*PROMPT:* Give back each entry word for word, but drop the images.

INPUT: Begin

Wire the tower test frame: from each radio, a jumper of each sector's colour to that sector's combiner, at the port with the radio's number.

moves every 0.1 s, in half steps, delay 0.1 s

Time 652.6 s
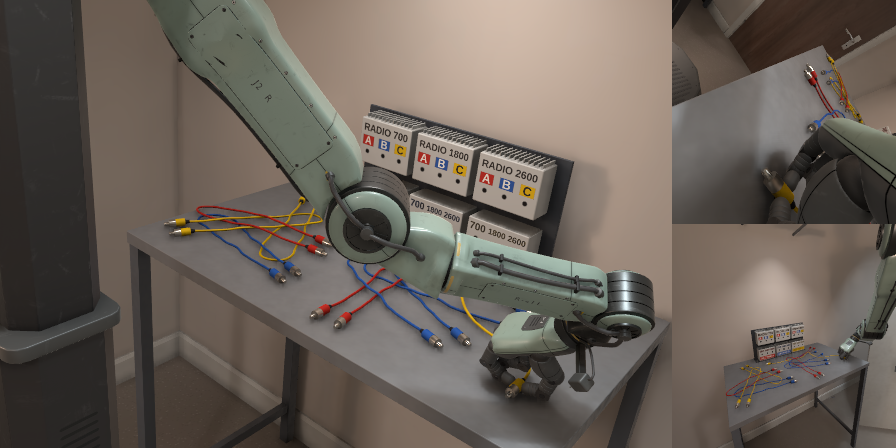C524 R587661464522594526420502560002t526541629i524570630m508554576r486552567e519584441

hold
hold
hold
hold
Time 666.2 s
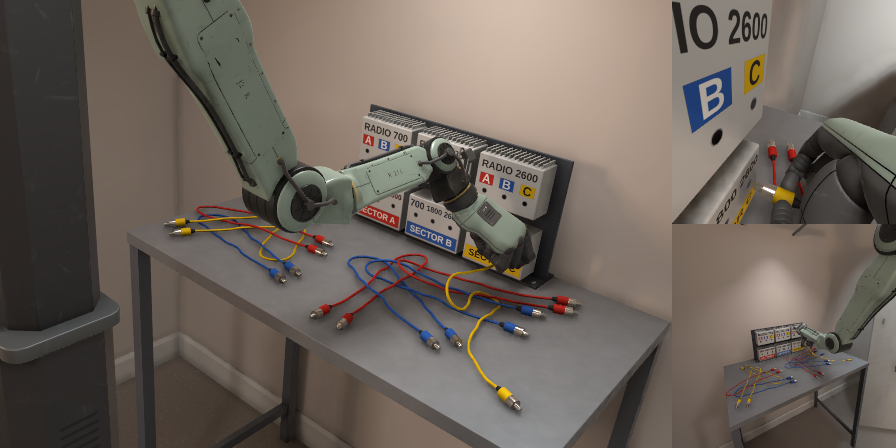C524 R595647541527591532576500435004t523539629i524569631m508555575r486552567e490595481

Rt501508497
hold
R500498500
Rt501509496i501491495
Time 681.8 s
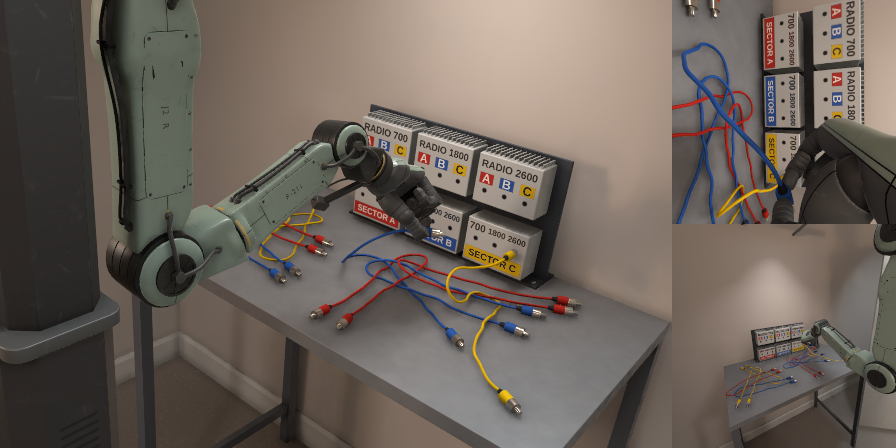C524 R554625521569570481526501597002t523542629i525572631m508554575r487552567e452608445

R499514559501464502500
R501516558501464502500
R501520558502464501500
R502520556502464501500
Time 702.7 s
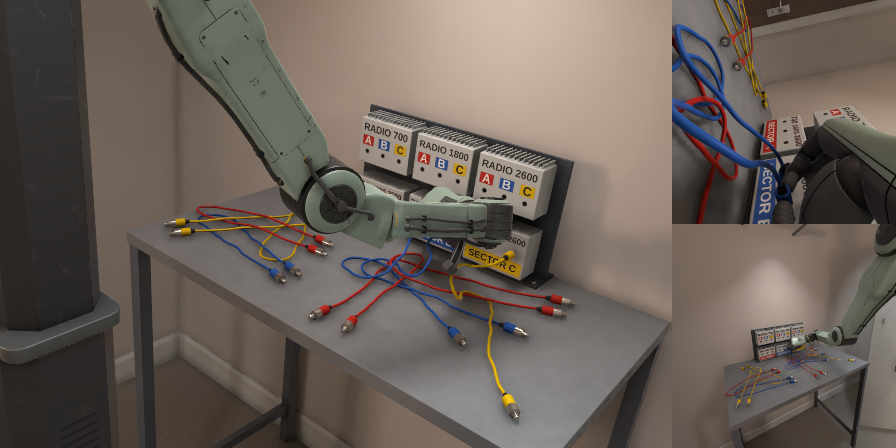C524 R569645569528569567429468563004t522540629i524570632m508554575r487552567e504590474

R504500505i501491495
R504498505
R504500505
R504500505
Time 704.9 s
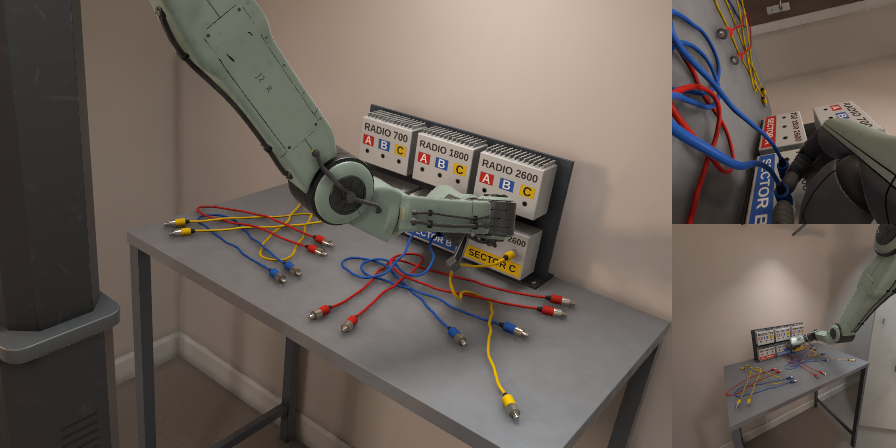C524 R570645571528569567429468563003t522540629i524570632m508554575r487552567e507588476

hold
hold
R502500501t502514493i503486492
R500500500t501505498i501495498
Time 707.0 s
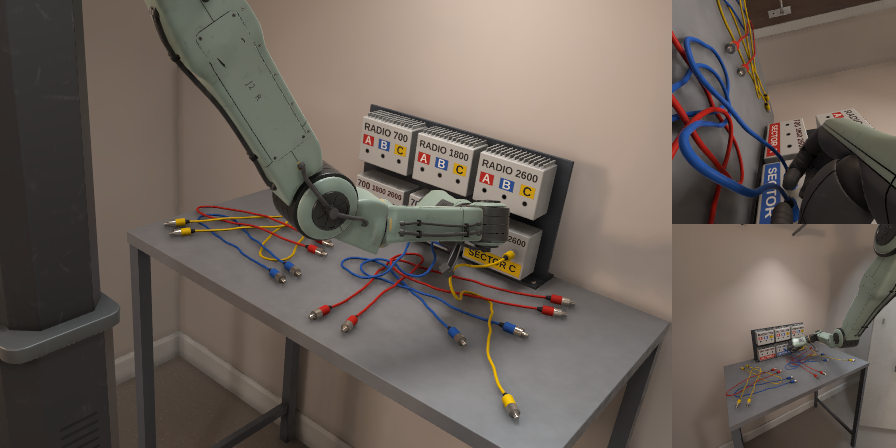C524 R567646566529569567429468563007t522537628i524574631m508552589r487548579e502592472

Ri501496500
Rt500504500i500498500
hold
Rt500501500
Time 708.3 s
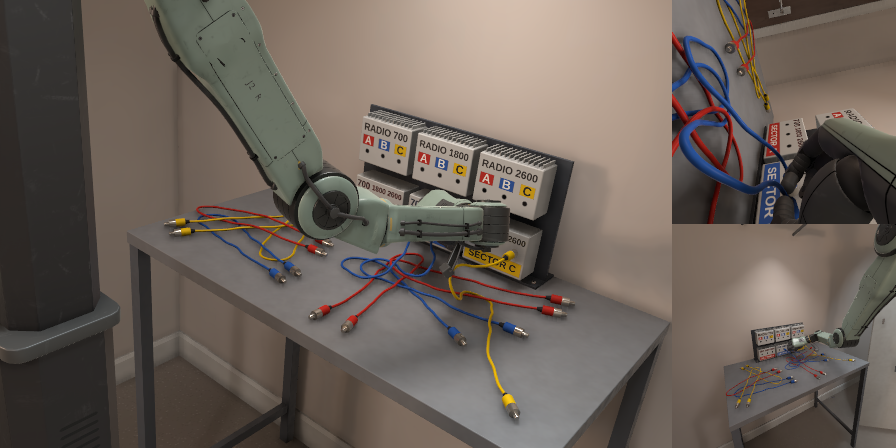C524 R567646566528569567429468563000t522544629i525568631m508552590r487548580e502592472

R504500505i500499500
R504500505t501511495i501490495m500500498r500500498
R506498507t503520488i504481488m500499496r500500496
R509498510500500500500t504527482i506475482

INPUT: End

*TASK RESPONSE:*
Wire the tower test frame: from each radio, a jumper of each sector's colour to that sector's combiner, at the port with the radio's number.

moves every 0.1 s, in half steps, delay 0.1 s

Time 652.6 s
C524 R587661464522594526420502560002t526541629i524570630m508554576r486552567e519584441

hold
hold
hold
hold
Time 666.2 s
C524 R595647541527591532576500435004t523539629i524569631m508555575r486552567e490595481

Rt501508497
hold
R500498500
Rt501509496i501491495
Time 681.8 s
C524 R554625521569570481526501597002t523542629i525572631m508554575r487552567e452608445

R499514559501464502500
R501516558501464502500
R501520558502464501500
R502520556502464501500
Time 702.7 s
C524 R569645569528569567429468563004t522540629i524570632m508554575r487552567e504590474

R504500505i501491495
R504498505
R504500505
R504500505
Time 704.9 s
C524 R570645571528569567429468563003t522540629i524570632m508554575r487552567e507588476

hold
hold
R502500501t502514493i503486492
R500500500t501505498i501495498
Time 707.0 s
C524 R567646566529569567429468563007t522537628i524574631m508552589r487548579e502592472

Ri501496500
Rt500504500i500498500
hold
Rt500501500
Time 708.3 s
C524 R567646566528569567429468563000t522544629i525568631m508552590r487548580e502592472

R504500505i500499500
R504500505t501511495i501490495m500500498r500500498
R506498507t503520488i504481488m500499496r500500496
R509498510500500500500t504527482i506475482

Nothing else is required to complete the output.